C57BL/6 mice were anesthetized with 2.0% isoflurane and 70% nitrous oxide in oxygen and subjected to transient forebrain ischemia. The transient forebrain ischemia was induced by bilateral common carotid artery occlusion (BCCAO) with aneurysm clips for 20 min, and the circulation was restored by removing the clips. Mice that received the same surgical operation without carotid artery clipping served as sham-operated controls. During the surgical procedure, the rectal temperature was maintained at 37 ± 0.5 °C with a heating pad (Biomed S.L., Barcelona, Spain). The regional cerebral blood flow (rCBF) was monitored using laser Doppler flowmetry (Perimed, PF5010, JarFalla, Sweden). The mice that showed between 80% and 95% reduction of rCBF were used in the study. After reperfusion, the animals were placed in a warm incubator (32–33 °C) and returned to their home cages. Aurantio-obtusin, which was dissolved in 10% Tween 80 solution, was administered from 1 h to 7 days after BCCAO (10 mg/kg, p.o., once daily).

4.12. Passive Avoidance Test

Passive avoidance test was conducted 1 h after the last drug administration. The animals underwent two separated trials, an initial training trial and a test trial 24 h later. For the training trial, a mouse was initially placed in the light compartment, and the door between the two compartments was opened 10 s later. When the mouse entered the dark compartment, the guillotine door automatically closed and an electrical foot shock (0.5 mA, 3 s) was delivered through the floor. For the retention trial, the mouse was again placed in the light compartment and the time required to enter the dark compartment was recorded.

4.13. Slices Preparation and Nissl Staining

One day after the test trial of passive avoidance test, mice were anesthetized with Zoletil 50® (10 mg/kg, i.m.) and then perfused transcardially with a 100 mM phosphate buffer (pH 7.4) followed by ice-cold 4% paraformaldehyde. The brains of the mice were removed and post-fixed in a phosphate buffer (50 mM, pH 7.4) containing 4% paraformaldehyde overnight, then immersed in a 30% sucrose solution (in 50 mM phosphate-buffered saline, PBS), and stored at 4 °C until sectioned. The frozen brains were coronally sectioned on a cryostat at 30 μm and then stored in a storage solution (30% ethylene glycol, 30% glycerin, and 20 mM phosphate buffer) at 4 °C. Hippocampal sections were collected based on the mouse brain atlas.

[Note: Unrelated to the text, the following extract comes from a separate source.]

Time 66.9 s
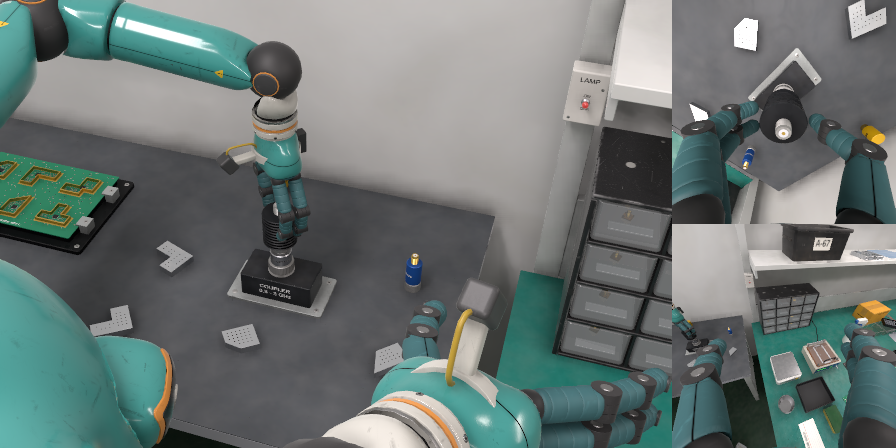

After the sections were mounted onto gelatin-coated slides, they were stained with 0.5% cresyl violet, dehydrated through graded alcohols (70, 80, 90, and 100% × 2), placed in xylene, and covered with a coverslip after the addition of Histomount media. The number of cells in selected regions (medial CA1, mCA1; dorsal CA1, dCA1; CA2; cortex) were determined using a computerized image analysis system (Leica Microsystems AG, Wetzlar, Germany). The cells were counted in six sections by every eight sections interval (total 48 sections) per animal by a person blind to the treatment group, and the average cell count per section was computed. The degree of damage by the Nissl staining after ischemia was semiquantitatively scored from 0 to 3 (0, normal; 1, <30% of the neurons were irreversibly damaged; 2, 30–60% of the neurons were irreversibly damaged; 3, 60–100% of the neurons were irreversibly damaged).

4.14. Statistical Analysis

Statistical analysis was performed by Student’s t-test using Microsoft Excel 2016 (Microsoft Corporation, Redmond, WA, USA). All experiments were carried out in triplicate on three individual days and are expressed as the mean ± standard deviation (SD). Results of Nissl staining and passive avoidance test were analyzed using one-way ANOVA (GraphPad Prism ver. 9). Data are expressed as the mean ± SD with raw data. * p < 0.05.